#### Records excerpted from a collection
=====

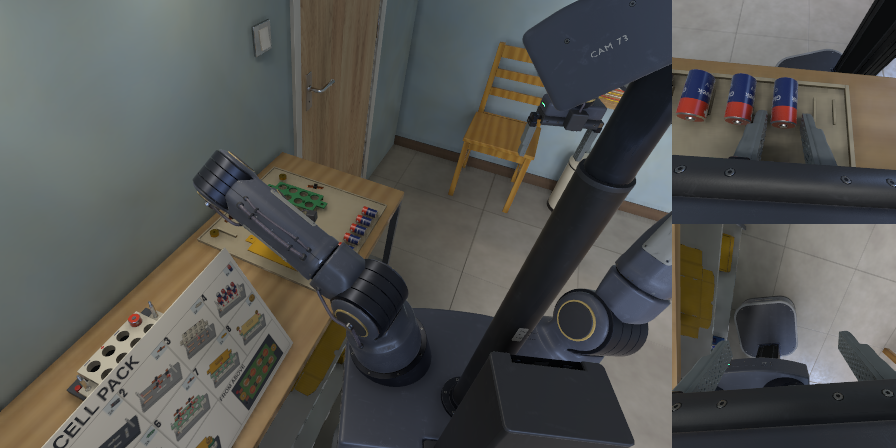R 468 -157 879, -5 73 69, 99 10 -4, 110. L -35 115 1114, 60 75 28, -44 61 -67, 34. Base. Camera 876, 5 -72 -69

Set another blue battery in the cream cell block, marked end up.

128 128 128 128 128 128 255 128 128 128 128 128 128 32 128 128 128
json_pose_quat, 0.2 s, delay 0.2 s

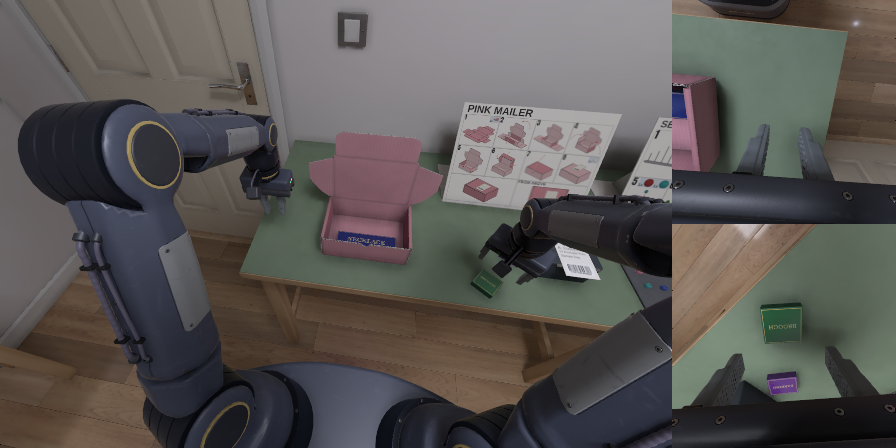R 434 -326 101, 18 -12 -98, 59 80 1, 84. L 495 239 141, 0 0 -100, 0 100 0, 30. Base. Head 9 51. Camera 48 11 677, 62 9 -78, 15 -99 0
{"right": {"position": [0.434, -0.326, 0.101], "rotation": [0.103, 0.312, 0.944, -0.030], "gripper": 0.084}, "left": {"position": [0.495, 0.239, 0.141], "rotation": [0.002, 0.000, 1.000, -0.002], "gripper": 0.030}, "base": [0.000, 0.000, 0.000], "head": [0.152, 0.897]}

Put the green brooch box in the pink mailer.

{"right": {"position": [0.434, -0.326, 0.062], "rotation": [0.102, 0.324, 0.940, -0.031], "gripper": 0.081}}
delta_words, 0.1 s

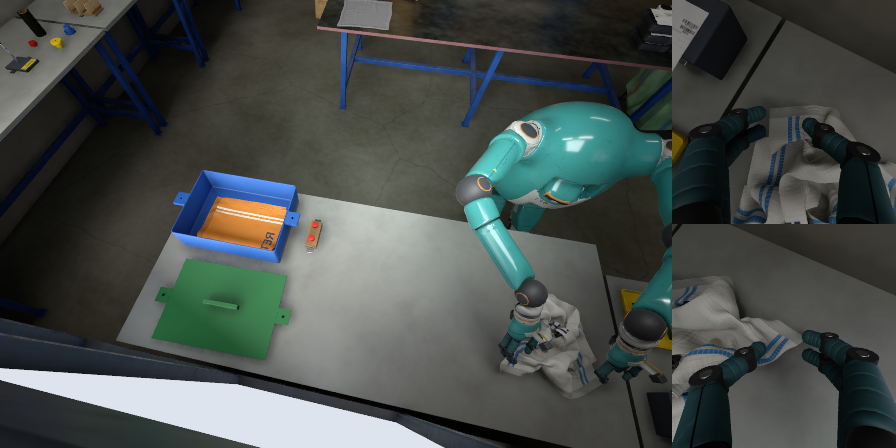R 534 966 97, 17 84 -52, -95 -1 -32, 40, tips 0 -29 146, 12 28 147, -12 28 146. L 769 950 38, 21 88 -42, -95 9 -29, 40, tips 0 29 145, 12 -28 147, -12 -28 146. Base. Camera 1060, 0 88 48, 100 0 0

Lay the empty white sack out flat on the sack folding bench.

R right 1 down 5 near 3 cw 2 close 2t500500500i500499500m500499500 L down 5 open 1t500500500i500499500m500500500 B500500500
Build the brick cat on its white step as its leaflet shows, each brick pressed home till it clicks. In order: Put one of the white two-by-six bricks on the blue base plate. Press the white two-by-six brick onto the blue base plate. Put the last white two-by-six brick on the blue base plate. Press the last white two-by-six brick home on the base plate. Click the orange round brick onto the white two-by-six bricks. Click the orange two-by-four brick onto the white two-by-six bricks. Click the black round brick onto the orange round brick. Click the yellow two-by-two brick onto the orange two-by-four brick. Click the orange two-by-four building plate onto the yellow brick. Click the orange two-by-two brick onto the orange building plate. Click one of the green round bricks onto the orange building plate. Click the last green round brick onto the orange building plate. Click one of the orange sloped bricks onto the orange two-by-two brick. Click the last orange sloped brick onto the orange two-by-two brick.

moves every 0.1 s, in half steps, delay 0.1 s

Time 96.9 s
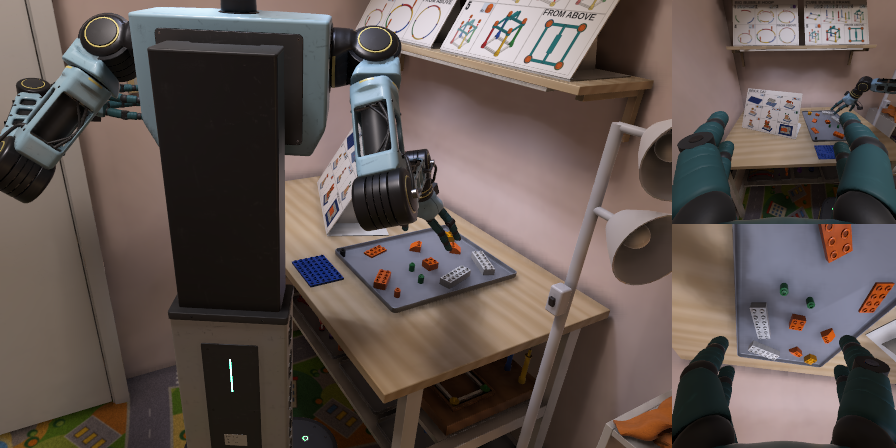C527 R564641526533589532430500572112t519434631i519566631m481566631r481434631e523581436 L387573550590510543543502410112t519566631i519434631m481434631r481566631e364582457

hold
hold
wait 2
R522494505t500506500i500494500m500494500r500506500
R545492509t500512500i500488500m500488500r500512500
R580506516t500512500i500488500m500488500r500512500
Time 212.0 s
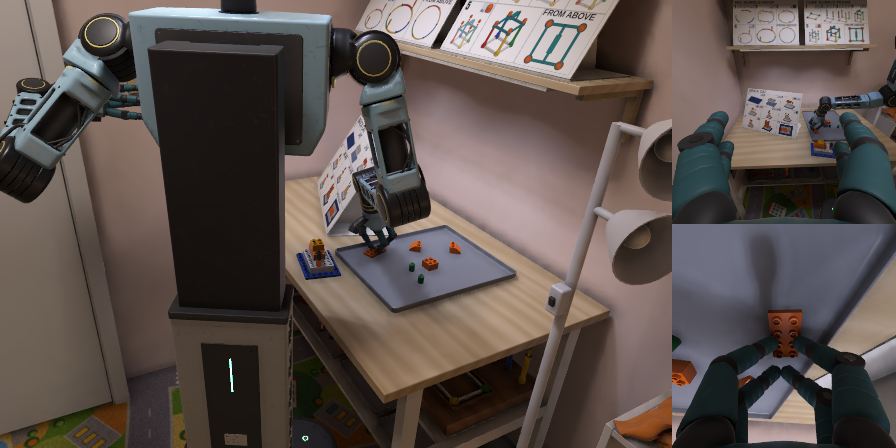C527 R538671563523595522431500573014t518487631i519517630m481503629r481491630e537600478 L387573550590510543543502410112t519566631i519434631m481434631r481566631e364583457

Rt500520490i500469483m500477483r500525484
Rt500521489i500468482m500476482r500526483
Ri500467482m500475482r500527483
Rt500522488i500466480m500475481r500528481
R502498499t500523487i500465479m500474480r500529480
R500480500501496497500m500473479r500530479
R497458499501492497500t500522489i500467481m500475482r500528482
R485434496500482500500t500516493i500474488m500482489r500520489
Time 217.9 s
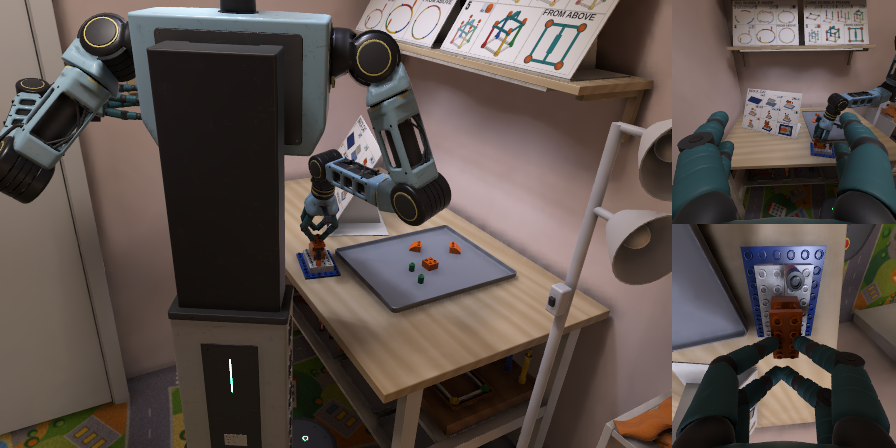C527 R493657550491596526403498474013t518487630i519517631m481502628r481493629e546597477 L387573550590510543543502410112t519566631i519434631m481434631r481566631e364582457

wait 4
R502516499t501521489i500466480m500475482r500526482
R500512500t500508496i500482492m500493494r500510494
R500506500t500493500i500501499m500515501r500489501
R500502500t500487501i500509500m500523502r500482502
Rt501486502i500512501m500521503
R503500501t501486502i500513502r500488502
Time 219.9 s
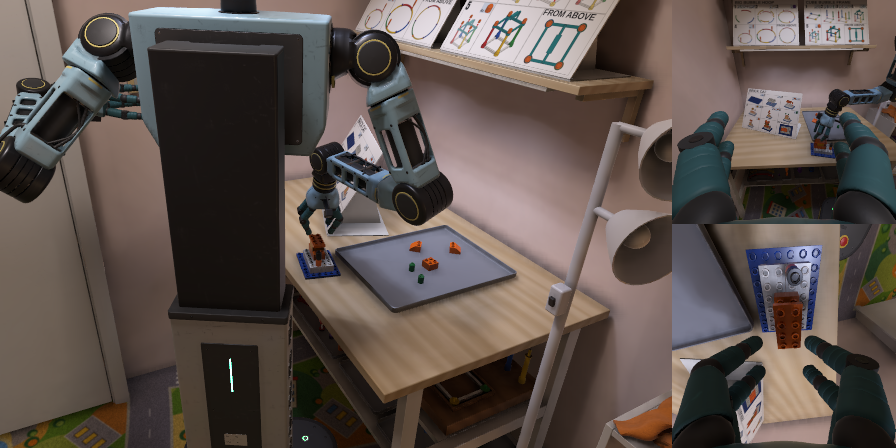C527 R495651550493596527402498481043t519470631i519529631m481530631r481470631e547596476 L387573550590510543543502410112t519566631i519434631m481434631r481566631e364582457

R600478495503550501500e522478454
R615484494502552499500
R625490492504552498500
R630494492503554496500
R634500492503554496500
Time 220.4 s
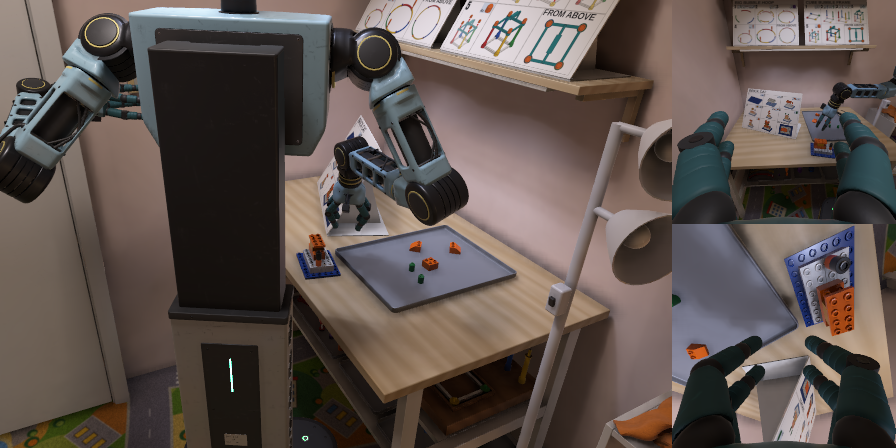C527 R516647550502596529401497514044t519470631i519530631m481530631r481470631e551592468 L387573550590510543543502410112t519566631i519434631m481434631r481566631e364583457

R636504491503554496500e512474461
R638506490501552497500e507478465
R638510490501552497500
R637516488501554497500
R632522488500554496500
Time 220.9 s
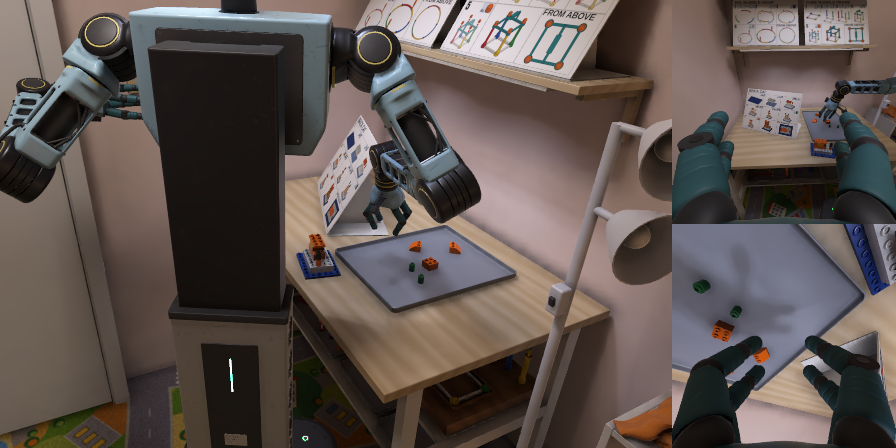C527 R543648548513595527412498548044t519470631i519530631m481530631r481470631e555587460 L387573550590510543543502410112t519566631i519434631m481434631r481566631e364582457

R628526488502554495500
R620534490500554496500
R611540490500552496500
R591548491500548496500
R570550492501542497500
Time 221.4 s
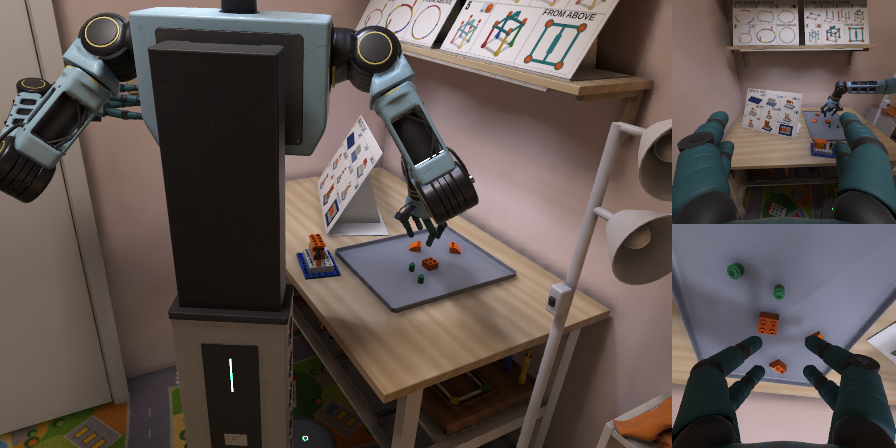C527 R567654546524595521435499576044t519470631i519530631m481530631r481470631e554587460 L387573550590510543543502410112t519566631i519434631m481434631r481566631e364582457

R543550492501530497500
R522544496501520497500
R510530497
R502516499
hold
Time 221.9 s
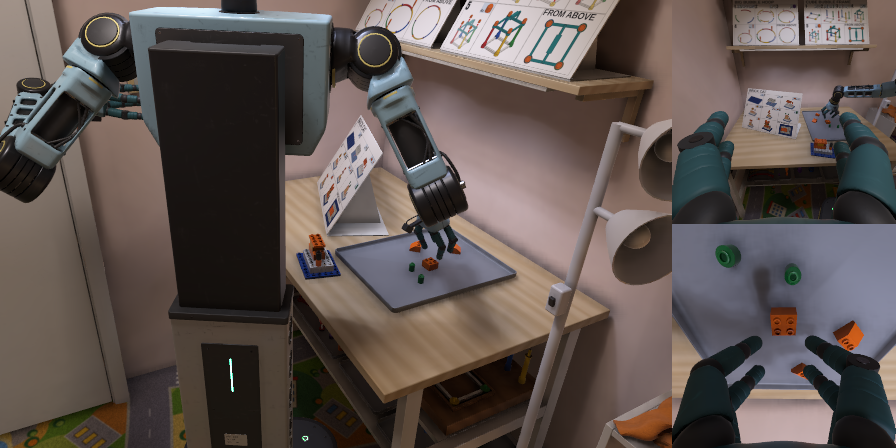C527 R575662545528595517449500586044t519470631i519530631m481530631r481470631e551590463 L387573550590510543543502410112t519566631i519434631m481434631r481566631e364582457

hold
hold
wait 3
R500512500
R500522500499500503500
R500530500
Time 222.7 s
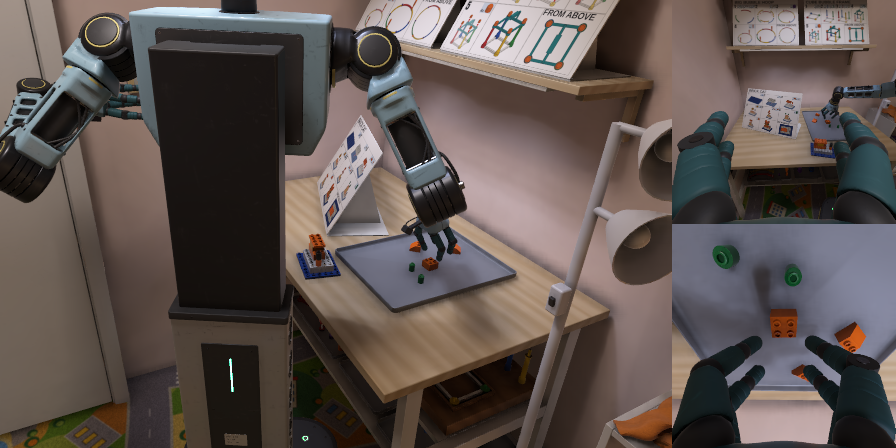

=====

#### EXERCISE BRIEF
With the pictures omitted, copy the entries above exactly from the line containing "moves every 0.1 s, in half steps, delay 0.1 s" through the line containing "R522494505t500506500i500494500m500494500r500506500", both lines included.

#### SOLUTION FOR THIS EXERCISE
moves every 0.1 s, in half steps, delay 0.1 s

Time 96.9 s
C527 R564641526533589532430500572112t519434631i519566631m481566631r481434631e523581436 L387573550590510543543502410112t519566631i519434631m481434631r481566631e364582457

hold
hold
wait 2
R522494505t500506500i500494500m500494500r500506500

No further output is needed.